De façon générale, notons que les critiques qui ont visé la littérature baroque ont des traits communs, et font partie de certaines visions rétrospectives propres à l’histoire de la littérature et à des anthologies. Comme exemple, citons un critique français, qui à la fin du XIXème siècle applique un jugement au classique médiéval de Guillaume Machaut, le Livre du Voir Dit, avec des termes qui rappellent les critiques appliquées au gongorisme. Il s’agit de Luis Petit de Julleville qui, en 1896, s’exprime sur le Voir Dit en ces termes : « d’insupportables longueurs », « si la langue en était moins vieille et la prolixité moins fastidieuse », « la complexité un peu maladive », « C’est de la poésie de décadence »676. Ces expressions sont intéressantes pour illustrer comment certains critiques prennent des distances par rapport à des œuvres d’autres époques qu’ils ne comprennent pas : le jugement négatif dévoile leur incompréhension. À noter aussi l’accusation qui concerne la « décadence » : ce terme fait référence à ce qui est révolu dans le temps et qui va vers sa disparition. Comme élément classique, soulignant la racine hispanique de la tradition mexicaine, Gorostiza mentionne l'hendécasyllabe677, ainsi que les « coplas » de Jorge Manrique.678 Il mentionne aussi, pour désigner en 1937 un recueil de Torres Bodet, les « formas tradicionales de la poesía castellana –el heptámetro, el romance, la silva »679, qui sont des « concreciones seculares del idioma ».680 Ailleurs, il mentionne des « metros tradicionales, como el endecasílabo o el alejandrino ».681 Gorostiza est conscient d’écrire dans la lignée de la littérature hispanique, ce qui se manifeste sans ambiguïté dans les formes métriques. Nous verrons dans le deuxième mouvement de cette étude comment la question métrique permet de relier « Muerte sin fin » avec la littérature baroque, et en particulier à la poésie de Sor Juana, en passant par le Modernismo, à travers l’étude de la silve.

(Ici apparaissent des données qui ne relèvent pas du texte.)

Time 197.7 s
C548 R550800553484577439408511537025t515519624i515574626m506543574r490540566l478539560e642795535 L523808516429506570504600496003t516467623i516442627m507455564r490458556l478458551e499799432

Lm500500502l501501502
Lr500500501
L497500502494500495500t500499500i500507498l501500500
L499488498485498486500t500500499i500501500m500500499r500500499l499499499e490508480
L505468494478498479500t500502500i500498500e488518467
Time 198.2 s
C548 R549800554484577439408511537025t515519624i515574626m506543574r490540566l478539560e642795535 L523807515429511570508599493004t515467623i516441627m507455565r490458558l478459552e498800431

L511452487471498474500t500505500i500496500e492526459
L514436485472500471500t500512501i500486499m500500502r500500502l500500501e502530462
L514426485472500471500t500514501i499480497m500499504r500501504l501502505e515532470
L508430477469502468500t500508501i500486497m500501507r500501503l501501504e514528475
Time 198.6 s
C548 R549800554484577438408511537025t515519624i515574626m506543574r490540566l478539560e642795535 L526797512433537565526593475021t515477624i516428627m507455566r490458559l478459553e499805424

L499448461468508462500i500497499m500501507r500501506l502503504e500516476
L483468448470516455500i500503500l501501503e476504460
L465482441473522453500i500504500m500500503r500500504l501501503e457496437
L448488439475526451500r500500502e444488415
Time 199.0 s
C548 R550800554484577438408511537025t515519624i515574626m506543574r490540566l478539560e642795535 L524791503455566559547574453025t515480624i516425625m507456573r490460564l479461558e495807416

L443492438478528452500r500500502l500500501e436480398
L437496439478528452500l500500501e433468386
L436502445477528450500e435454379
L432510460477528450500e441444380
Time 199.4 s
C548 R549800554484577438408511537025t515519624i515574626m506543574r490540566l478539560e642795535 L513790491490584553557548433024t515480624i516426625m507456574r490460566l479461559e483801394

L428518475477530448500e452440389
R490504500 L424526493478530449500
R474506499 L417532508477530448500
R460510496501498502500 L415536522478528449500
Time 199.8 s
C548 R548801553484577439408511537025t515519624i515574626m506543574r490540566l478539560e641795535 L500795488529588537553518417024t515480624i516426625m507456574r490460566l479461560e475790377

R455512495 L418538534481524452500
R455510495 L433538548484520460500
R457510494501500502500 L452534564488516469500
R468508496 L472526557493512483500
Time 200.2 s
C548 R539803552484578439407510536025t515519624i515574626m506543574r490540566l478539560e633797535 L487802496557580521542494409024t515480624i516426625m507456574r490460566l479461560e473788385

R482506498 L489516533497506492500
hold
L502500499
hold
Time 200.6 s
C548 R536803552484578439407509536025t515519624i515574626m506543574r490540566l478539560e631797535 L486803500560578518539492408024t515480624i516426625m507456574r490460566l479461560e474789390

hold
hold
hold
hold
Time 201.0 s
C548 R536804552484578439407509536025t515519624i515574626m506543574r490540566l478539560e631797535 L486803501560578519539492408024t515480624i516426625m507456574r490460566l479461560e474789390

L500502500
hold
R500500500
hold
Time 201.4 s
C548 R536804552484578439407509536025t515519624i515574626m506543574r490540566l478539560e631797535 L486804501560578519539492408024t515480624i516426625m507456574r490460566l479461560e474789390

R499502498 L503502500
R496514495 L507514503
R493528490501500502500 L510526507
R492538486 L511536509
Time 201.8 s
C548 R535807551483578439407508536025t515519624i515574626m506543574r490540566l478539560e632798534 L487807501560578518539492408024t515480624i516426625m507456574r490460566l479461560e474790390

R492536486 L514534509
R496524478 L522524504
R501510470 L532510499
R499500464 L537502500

676 Louis PETIT DE JULLEVILLE, Histoire de la Langue et de la Littérature françaises des origines à 1900, Paris, Armand Colin, 1896, chap. VII, p. 340. Cité dans Guillaume de MACHAUT, Le Livre du Voir Dit, Paris, Le Livre de Poche, 1999, p. 8.

677 José GOROSTIZA, « Francisco González Guerrero, poeta », section « Torre de Señales », El Universal Ilustrado, 12 février 1931. Cité à partir de : José GOROSTIZA, Poesía y prosa, Mexico, Siglo XXI, 2007, p. 293.

678 Ibid., p. 294.

679 José GOROSTIZA, « La poesía actual de México. Torres Bodet: Cripta », El Nacional, 20 et 27 juin, et 4 juillet 1937. Cité à partir de : José GOROSTIZA, Poesía y prosa, Mexico, Siglo XXI, 2007, p. 305.

680 Id.

681 José GOROSTIZA, « Las Rubaiyat », prologue de Gorostiza à : Omar KHAYYAM, Rubaiyat, Mexico. Cité à partir de : José GOROSTIZA, Poesía y prosa, Mexico, Siglo XXI, 2007, p. 312.